Не блаженный дым, а нежно-тревожный смог
из пустот плывёт, струится под потолок,
но теплым-тепла, как ломких стеблей настой,
эта горечь быть — неведомо кем —
собой,
и на рукописи, прождавшие дотемна,
ветерок течёт — откуда —
из-за окна,
из дворов дремучих,
из-под пахучих крон,
где белёсый мрак в сиреневом растворён,
и сетчатку серебролистые фонари
мне подсвечивают снаружи и изнутри, —
непостижно как, и зачем — неизвестно,
но
с осязаемой непреложностью.
Так давно
я сказать хотел — и откладывал на потом:
я не древний храм, я серый панельный дом,
охраняемый черёмухой и травой,
оттого и неповторимый, что типовой,
отодвинутый за пыльную бахрому,
приучившийся не показывать никому,
что в железобетонных плитах моих подчас,
чешуёй скрипя, ворочается триас,
и силур топорщит призрачные хрящи,
и крошится трут,
и кресало трещит, трещит,
чтобы пращур мой в потёмках огонь зажёг,
чтобы сам в себе я ночью заснуть не мог.
❧
И печальным был я, и несвободным,
но нездешне-лёгким — и свет, и мрак
проницавший телом полубесплотным —
и себя не знал, и не слышал, как
голоса листвы и дорожной грязи
сквозь кордон меняющихся фантазий
и мечтаний сказочный карнавал
протолкнуться тщились ко мне в квартиру,
чью реальность, впрочем, я игнориро-
вал,
даже подлинной не считал.
Как я пел тогда. Что за струны трогал,
как ваял из ветра колокола,
и немного лгал — и фальшивил много —
а судьба не слушала, но ждала.
Так бы петь и петь. Но когда я слово
не во лжи сказал — тишина пришла,
и друзья бежали, как от чумного
(до сих пор не верится, что со зла),
и любовь земная, что не была
никому ещё на земле опорой,
от меня немедленно
уплыла,
на прощанье кисло пахнув конторой.
Да и что любовь.
Та душа, которой
чьё-то сердце любо или рука,
сожжена дотла — но цветёт вторая:
там деревья встали, как самураи
в оперённых шлемах,
там пыль-река
под окном бежит,
и в конце недели
на задворках детства скрипят качели,
и ночной сквозняк задувает в щели
кроткий смех младенца и старика.
К подоконнику прижимаясь грудью
(сколько было мне? сколько лет прошло?),
я глядел в замызганное стекло
и уже предвидел, что так и будет.
И другое видел. Об этом людям
говорить нельзя — но молчать светло.
❧
Много ли, мало — не знаю, но нажил богатства и я:
радость читать на веранде и к ночи заваривать чай
из кучерявой смороды. Озёра, где мой поплавок
нетерпеливо дрожит, как охотничий пёс у норы.
Память сосновую.
Хмурую нежность мою.
Видишь: я бросил, как выпивку, игры в пустые слова,
и бестиарий абстракций мне стал бесполезен. К какой
партии нужно примкнуть мне, что нация, что её путь,
что красота, что природа, что плоть, что душа —
спрашивать я перестал.
Из существительных стали другие меня занимать:
дерево, грунт, минерал, птица, вода — а потом
ветви дочерние их:
дуб,
глинозём,
халцедон,
сойка,
протока.
Из всех
наших обрядов один
начал меня занимать: чтобы верно исполнить его,
в рост подымается тот, кто презренным считался, и свет,
словно венок из ромашек, себе возлагает на лоб.

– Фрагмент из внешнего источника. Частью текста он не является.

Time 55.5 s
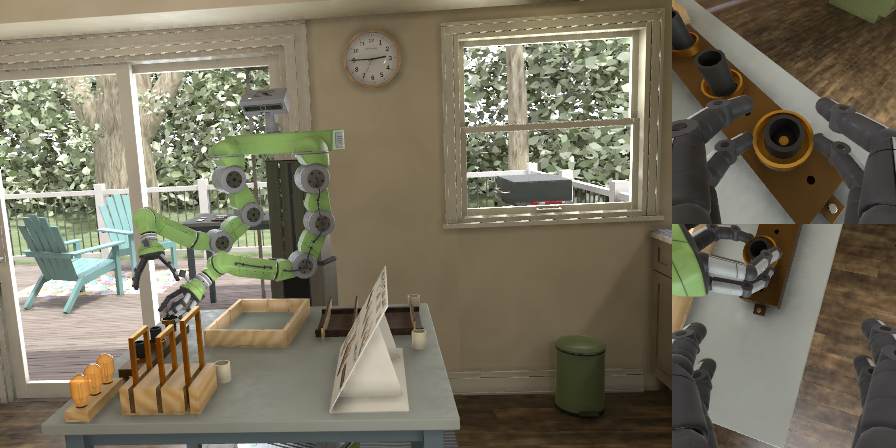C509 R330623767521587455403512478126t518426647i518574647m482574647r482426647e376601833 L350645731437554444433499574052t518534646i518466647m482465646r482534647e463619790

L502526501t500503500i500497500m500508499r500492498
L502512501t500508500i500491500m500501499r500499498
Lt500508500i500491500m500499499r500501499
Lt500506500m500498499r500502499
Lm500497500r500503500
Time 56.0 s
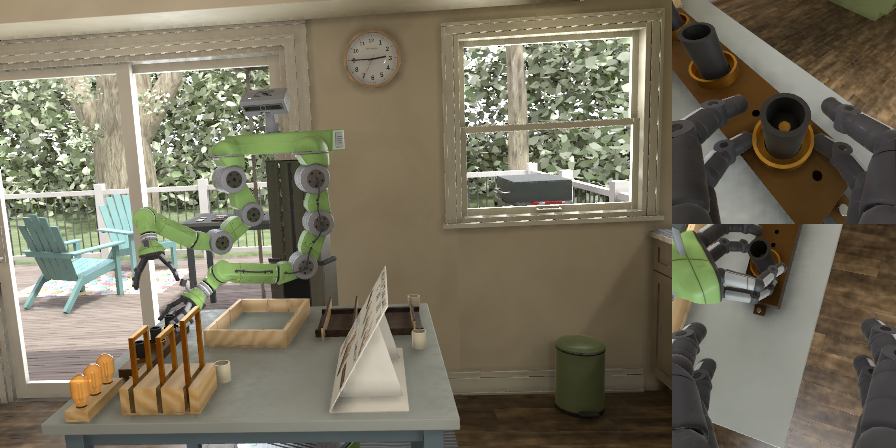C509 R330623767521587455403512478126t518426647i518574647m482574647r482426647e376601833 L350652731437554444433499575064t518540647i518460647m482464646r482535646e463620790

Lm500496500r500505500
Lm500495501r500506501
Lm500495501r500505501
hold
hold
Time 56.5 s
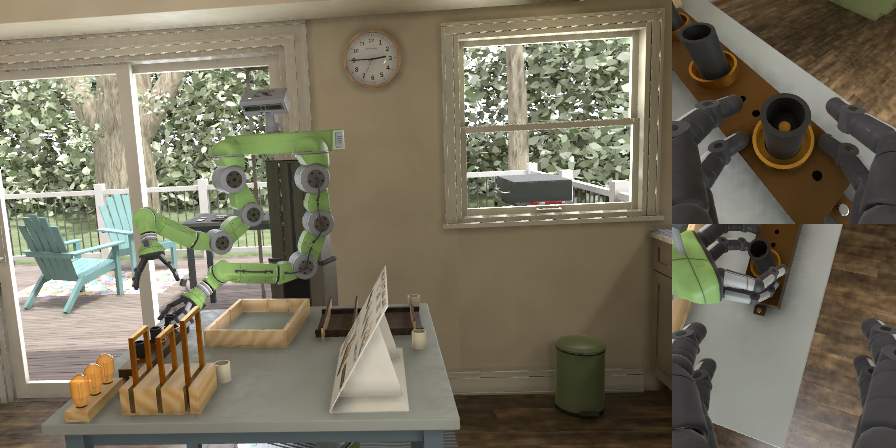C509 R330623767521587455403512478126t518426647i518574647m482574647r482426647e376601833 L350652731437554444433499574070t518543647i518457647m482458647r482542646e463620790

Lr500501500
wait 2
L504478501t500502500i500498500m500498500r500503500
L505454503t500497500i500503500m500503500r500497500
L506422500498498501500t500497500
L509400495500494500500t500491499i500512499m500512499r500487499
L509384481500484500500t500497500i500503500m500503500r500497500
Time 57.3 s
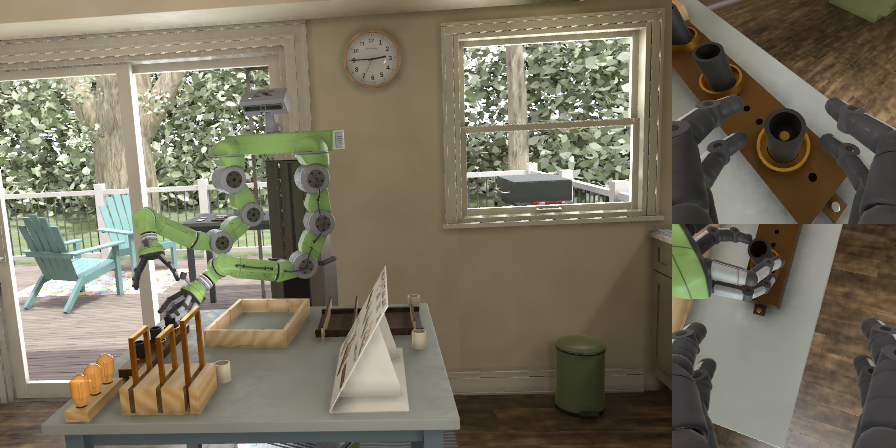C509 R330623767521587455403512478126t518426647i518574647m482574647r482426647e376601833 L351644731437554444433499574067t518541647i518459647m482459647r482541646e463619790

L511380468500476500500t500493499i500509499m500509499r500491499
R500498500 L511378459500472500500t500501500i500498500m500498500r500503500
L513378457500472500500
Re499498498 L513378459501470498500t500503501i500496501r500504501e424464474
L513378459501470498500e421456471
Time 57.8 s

Вспомни теперь, Полигимния: жёлтый у входа в метро
ветер вихрился, и мусор бумажный бросал
под ноги мне и тебе. Я увидел сандалий твоих
поступь тяжёлую.
Пыль
затмевала твой облик, и пыль
твой силуэт озаряла. Тогда я тебя полюбил.
Много ли? Мало? Не знаю. Но ты мне сказала сама —
если антенка стебля на асфальтовом вспухшем бугре
или крупинка песка остаётся моей —
вся бесконечность моей остаётся, и всем племенам
я соплеменен, пока
говорю на родном языке.
Бронзовых exegi… aere perennius в нём
ты не услышишь — там глухо шатается лес
возле обжитых пустот и гудят поезда вдалеке.